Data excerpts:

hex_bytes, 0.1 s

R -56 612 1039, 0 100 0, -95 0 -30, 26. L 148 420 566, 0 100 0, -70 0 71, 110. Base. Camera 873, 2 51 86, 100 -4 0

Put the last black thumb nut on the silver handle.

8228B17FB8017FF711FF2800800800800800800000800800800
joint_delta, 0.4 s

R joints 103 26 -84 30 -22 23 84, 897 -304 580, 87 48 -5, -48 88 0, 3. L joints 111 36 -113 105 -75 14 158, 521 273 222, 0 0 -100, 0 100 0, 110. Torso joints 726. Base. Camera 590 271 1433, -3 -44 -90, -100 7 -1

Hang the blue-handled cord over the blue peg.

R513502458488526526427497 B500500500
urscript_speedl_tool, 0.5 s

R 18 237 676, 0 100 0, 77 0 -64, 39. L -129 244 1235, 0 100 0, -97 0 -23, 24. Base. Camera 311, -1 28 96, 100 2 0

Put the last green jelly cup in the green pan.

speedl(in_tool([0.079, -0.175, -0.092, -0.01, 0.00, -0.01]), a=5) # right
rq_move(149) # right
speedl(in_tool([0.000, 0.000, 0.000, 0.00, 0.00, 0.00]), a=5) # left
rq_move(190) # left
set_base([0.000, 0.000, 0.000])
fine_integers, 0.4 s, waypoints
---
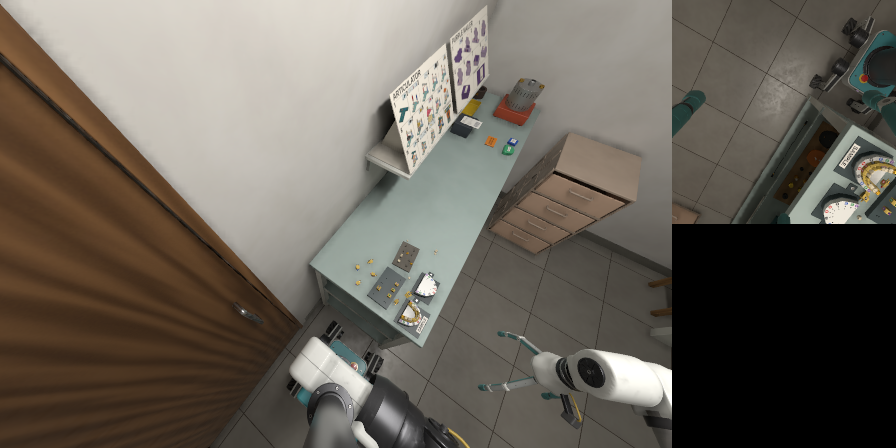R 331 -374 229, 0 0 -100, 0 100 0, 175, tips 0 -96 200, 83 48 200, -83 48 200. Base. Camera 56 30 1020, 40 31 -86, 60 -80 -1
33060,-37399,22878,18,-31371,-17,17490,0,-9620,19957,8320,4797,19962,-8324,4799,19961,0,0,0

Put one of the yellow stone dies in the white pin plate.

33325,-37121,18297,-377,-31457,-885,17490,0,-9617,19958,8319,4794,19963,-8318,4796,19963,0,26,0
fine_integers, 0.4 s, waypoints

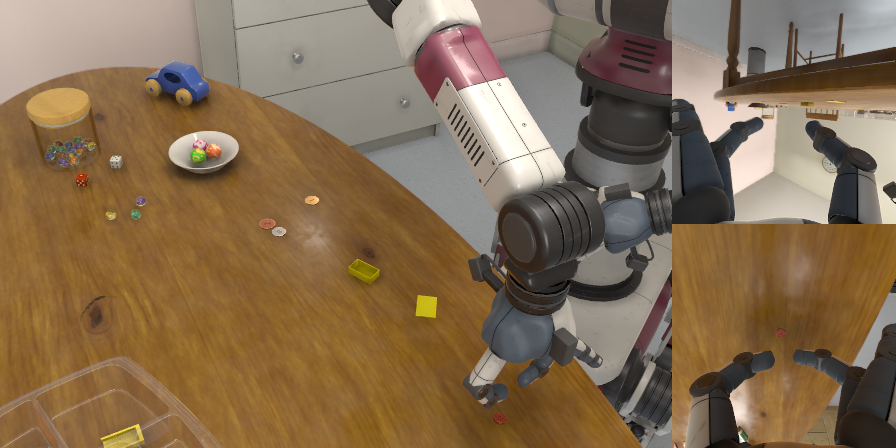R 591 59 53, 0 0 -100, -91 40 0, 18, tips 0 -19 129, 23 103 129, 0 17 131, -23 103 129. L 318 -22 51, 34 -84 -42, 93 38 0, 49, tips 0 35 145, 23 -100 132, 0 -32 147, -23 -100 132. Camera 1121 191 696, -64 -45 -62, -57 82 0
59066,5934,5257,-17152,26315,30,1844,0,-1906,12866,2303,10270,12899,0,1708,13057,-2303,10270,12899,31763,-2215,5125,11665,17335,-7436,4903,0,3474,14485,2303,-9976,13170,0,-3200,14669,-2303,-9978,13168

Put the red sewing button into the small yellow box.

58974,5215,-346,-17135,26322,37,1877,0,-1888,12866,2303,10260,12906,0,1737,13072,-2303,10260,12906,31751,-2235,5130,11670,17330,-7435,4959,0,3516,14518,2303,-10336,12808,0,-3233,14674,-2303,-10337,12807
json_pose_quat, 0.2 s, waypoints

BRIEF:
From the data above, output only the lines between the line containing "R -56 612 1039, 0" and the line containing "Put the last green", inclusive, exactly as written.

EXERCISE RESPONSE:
R -56 612 1039, 0 100 0, -95 0 -30, 26. L 148 420 566, 0 100 0, -70 0 71, 110. Base. Camera 873, 2 51 86, 100 -4 0

Put the last black thumb nut on the silver handle.

8228B17FB8017FF711FF2800800800800800800000800800800
joint_delta, 0.4 s

R joints 103 26 -84 30 -22 23 84, 897 -304 580, 87 48 -5, -48 88 0, 3. L joints 111 36 -113 105 -75 14 158, 521 273 222, 0 0 -100, 0 100 0, 110. Torso joints 726. Base. Camera 590 271 1433, -3 -44 -90, -100 7 -1

Hang the blue-handled cord over the blue peg.

R513502458488526526427497 B500500500
urscript_speedl_tool, 0.5 s

R 18 237 676, 0 100 0, 77 0 -64, 39. L -129 244 1235, 0 100 0, -97 0 -23, 24. Base. Camera 311, -1 28 96, 100 2 0

Put the last green jelly cup in the green pan.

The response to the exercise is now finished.